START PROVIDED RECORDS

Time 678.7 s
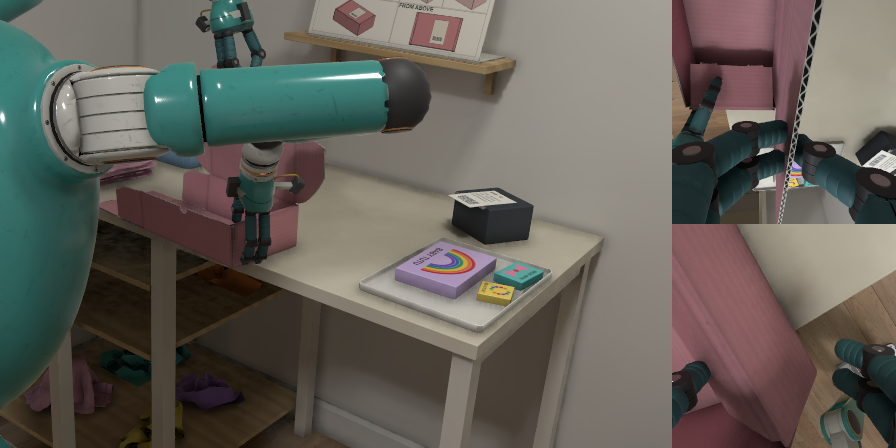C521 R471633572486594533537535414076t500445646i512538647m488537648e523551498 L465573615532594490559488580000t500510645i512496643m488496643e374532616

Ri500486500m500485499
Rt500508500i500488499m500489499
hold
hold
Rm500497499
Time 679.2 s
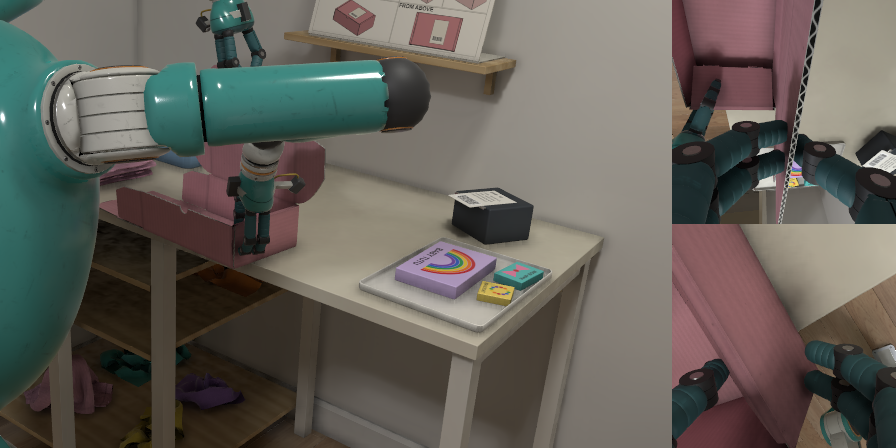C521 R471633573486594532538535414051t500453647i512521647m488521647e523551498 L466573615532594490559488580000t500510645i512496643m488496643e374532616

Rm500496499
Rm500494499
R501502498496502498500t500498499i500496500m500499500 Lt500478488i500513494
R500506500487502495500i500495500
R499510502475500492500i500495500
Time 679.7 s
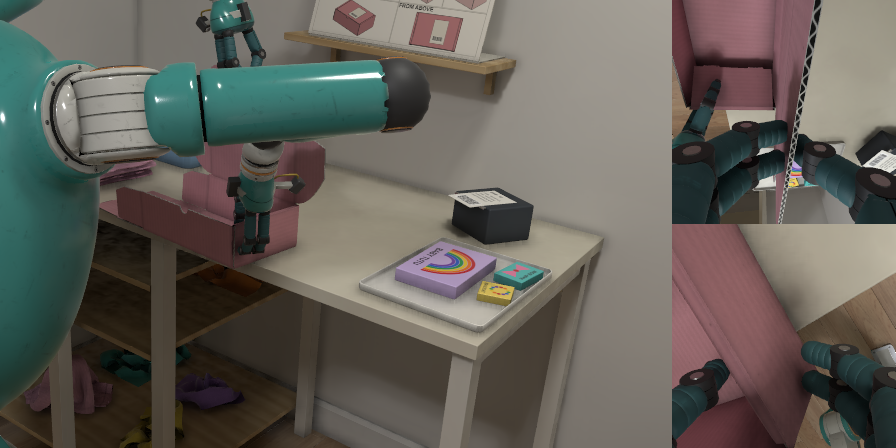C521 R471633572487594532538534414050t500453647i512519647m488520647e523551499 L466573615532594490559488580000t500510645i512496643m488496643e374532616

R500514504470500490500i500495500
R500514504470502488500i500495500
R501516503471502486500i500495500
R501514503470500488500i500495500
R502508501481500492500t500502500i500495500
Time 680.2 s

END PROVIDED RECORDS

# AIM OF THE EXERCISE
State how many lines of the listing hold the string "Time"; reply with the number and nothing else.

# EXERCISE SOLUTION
4